There’s a saying about New Yorkers that 33% of you dear readers, according to Substack analytics, have probably heard before: We’re not nice, but we’re kind.
As someone who’s spent half her life in New York and the other half in L.A., I feel uniquely qualified to explain this adage in subjective, vibey terms:
People born and raised in New York’s outer boroughs have a grumpy seriousness that is “not nice” to outsiders. It’s Resting Bitch Face as a personality for the population. This is torture for people who don’t know how to grocery shop without everyone smiling at them.
My theory on the grumpy seriousness?
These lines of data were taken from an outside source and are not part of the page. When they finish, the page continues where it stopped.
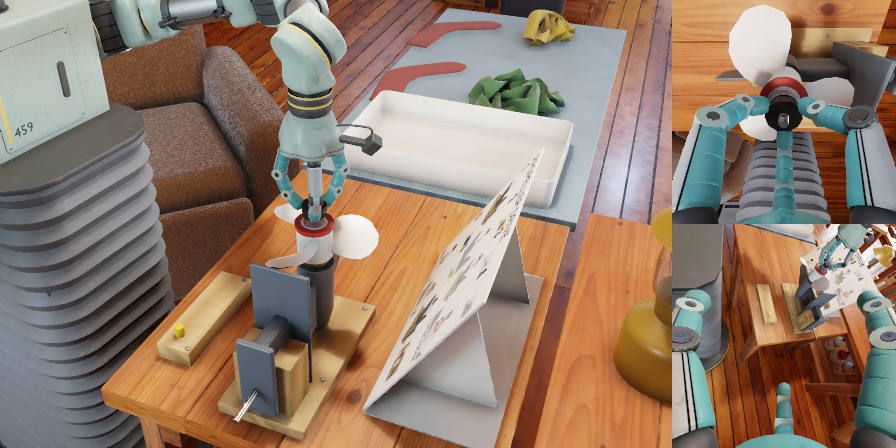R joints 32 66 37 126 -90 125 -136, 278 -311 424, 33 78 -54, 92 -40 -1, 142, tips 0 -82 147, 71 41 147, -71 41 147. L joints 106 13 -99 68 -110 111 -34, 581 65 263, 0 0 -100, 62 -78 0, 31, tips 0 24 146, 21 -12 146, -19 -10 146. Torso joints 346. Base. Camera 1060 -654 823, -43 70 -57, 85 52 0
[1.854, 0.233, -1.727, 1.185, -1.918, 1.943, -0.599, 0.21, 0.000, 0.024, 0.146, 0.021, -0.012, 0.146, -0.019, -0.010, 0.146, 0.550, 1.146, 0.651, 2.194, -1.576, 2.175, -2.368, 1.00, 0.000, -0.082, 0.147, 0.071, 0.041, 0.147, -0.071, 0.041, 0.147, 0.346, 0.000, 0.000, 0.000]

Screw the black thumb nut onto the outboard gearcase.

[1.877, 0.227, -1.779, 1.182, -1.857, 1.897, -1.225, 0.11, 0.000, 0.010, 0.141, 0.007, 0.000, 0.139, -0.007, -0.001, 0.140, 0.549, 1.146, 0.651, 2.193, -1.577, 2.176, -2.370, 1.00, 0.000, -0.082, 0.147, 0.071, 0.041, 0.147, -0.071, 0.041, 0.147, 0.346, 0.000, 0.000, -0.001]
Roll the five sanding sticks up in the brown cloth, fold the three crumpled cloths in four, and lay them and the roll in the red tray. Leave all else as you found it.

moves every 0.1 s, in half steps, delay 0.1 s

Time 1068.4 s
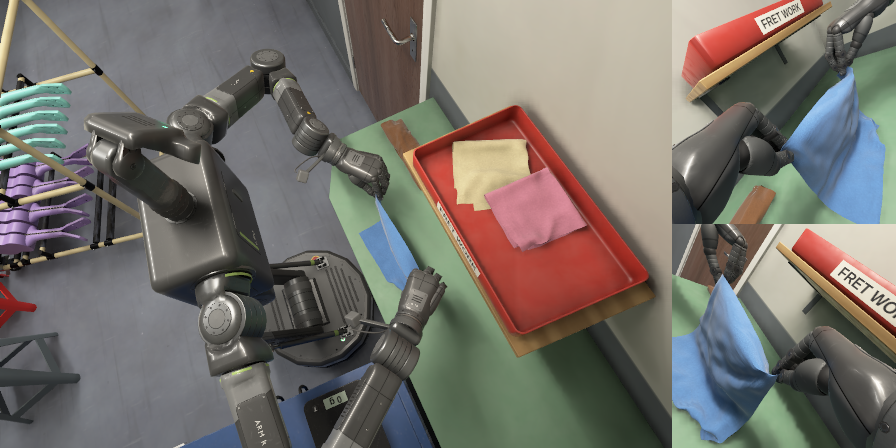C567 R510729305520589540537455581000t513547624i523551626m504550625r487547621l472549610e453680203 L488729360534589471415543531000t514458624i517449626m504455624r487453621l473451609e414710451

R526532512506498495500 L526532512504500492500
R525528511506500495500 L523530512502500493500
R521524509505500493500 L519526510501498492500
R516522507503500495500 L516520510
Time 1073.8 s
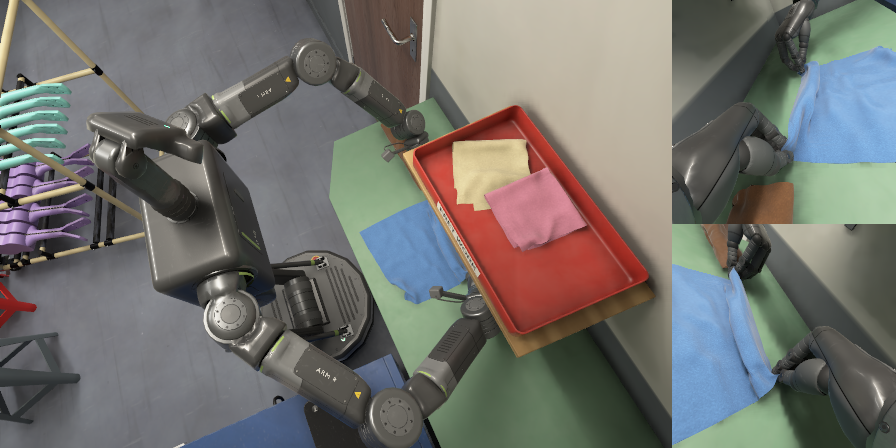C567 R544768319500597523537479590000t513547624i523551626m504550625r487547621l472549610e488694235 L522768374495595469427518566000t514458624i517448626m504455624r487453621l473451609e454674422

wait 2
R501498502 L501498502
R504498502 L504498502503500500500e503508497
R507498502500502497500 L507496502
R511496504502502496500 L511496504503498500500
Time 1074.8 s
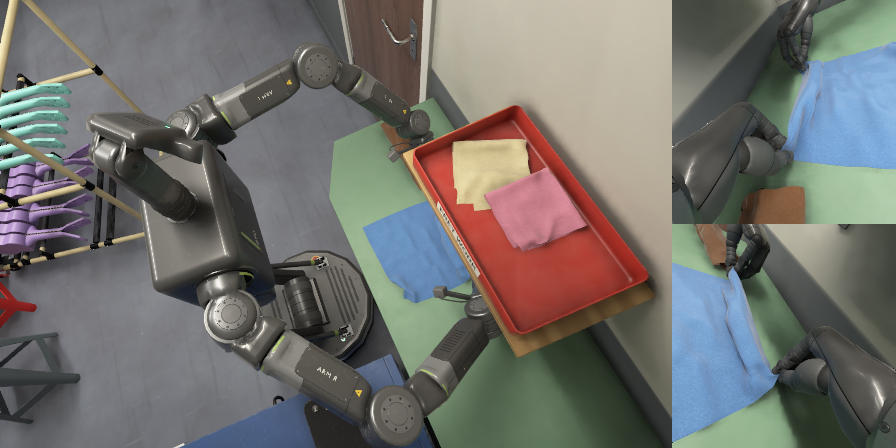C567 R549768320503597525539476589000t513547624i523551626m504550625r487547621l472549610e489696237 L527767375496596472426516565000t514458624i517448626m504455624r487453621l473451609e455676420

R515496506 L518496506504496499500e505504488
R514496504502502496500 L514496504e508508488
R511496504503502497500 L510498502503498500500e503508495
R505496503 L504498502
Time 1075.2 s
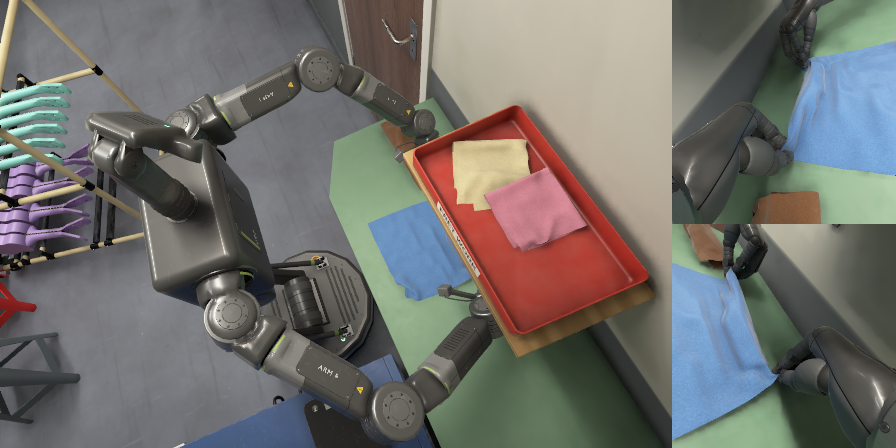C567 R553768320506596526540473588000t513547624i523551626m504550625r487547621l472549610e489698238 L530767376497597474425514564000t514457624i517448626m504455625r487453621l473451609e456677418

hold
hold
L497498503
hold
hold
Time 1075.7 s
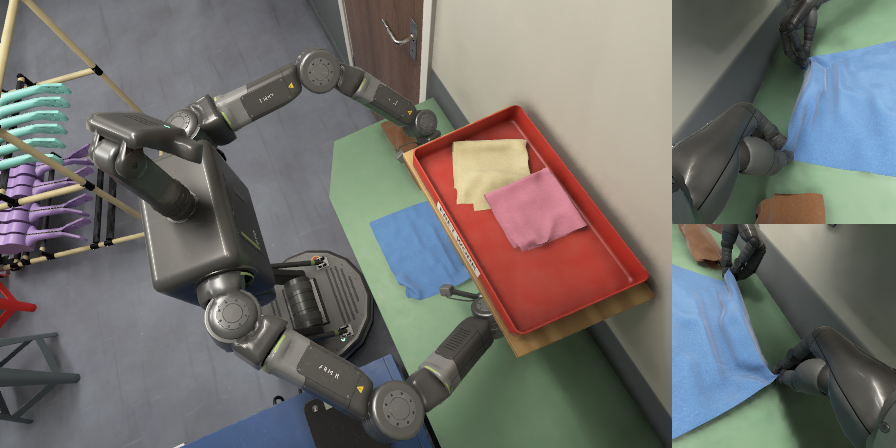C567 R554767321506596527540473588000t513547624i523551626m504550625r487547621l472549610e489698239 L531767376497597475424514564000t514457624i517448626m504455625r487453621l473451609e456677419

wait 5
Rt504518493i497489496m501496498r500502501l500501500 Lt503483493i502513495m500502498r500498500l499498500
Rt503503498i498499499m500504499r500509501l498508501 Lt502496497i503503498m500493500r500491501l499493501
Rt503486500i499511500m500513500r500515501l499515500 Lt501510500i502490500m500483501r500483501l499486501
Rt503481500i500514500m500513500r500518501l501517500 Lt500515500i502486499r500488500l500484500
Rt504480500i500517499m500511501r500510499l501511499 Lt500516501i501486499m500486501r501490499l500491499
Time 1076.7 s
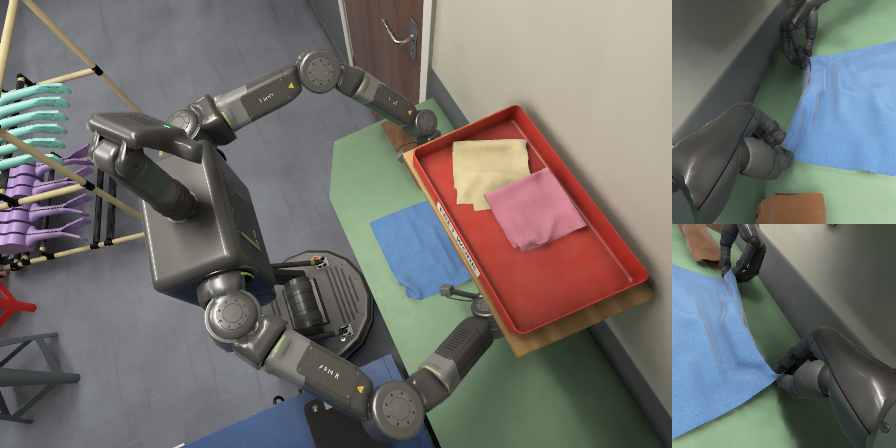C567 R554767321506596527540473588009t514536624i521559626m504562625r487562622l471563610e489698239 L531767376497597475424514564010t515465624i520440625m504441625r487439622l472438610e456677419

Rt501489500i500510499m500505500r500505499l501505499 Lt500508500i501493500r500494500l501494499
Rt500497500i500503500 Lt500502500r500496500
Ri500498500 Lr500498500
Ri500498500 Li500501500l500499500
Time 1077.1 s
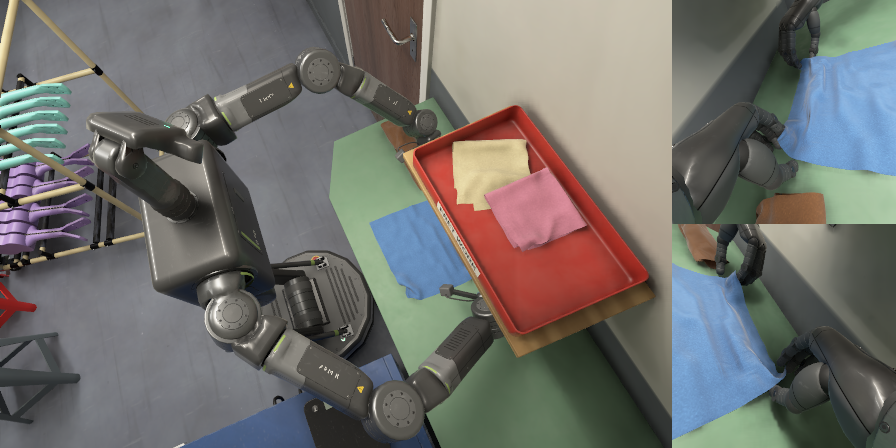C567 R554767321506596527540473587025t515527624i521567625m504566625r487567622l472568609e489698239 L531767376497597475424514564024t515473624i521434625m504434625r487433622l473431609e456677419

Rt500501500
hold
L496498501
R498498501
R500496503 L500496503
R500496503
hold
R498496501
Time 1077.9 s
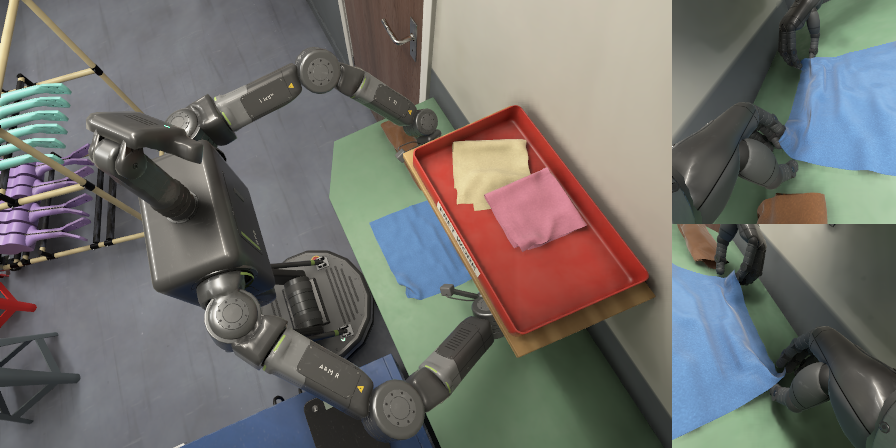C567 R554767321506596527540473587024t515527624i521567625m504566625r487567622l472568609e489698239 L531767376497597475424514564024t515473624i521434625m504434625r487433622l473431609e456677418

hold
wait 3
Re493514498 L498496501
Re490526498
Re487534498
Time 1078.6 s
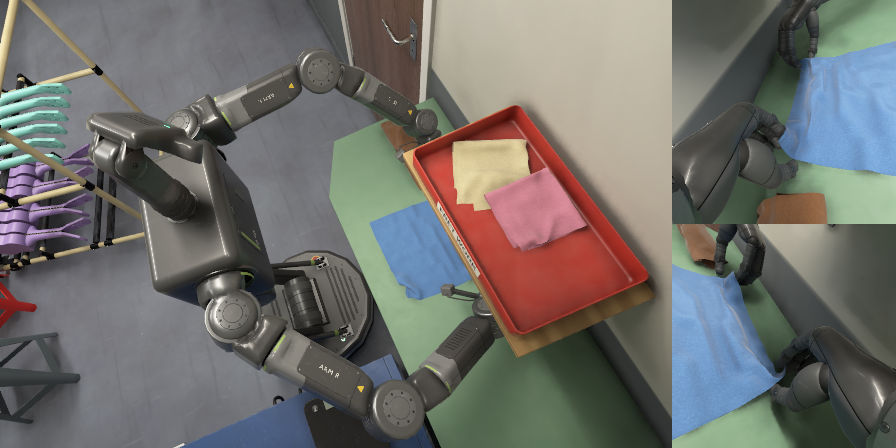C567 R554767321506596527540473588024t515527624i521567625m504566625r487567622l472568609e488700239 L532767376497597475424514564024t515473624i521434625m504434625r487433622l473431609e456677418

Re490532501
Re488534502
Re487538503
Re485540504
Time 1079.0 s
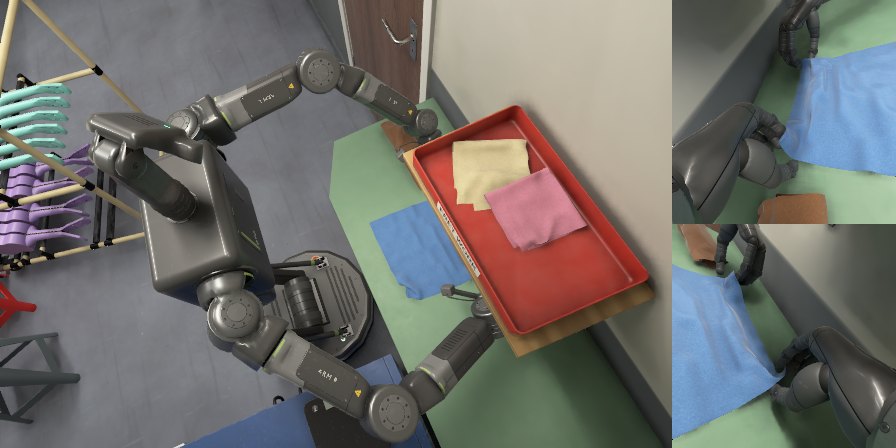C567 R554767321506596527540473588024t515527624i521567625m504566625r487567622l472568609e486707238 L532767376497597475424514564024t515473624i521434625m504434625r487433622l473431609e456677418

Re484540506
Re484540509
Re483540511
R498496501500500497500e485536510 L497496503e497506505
Many* native New Yorkers are from immigrant families who landed in a borough like Queens or Brooklyn because it was better on some measure, if not many*, than where they’re from.
*I don’t know how many, this is data-free reportage.
So here you have a bunch of first-generation Americans who’ve either seen some shit or were raised by people who’ve been traumatized by shit, (though they’d never say something so snow-flakey), which gives them a low-grade intensity at all times.
Compound that with the pressure cooker of a big city, being smushed against every shape and flavor of humanity, taking the subway to kindergarten…New Yorkers are not charmed easily!
It somehow works
There’s a beautiful flip side to avoiding eye contact and the dehumanizing experience of jumping to attention when someone barks, “FOLLOWING!” from behind a cash register. (For the 67% of readers outside NY, “following” is a shortened version of the more polite, “following guest,” which had already been shortened from the white glove, 5-star, “I’ll take the following guest over here.”)
And that beauty is the social contract among New Yorkers who look out for one another while minding their own business. No one acknowledges the unhoused fellow with the duct tape belt singing badly on the Q train, but if he drops his dusty baseball cap on his way off, at least two people will dive to pick it up and yell after him so he doesn’t lose it.
Now, the L.A. contrast:
Once on a yearly visit, I went to a yarn store with a fake French name in Studio City, because there was a period of my life when I quit drinking and started knitting. The Un-French shop lady was doing something behind the counter but greeted me with standard shopkeeper politeness and asked if she could help me find anything. When I took her up on her offer, she became palpably annoyed*. The audacity of asking a knitting shop owner a knitting question!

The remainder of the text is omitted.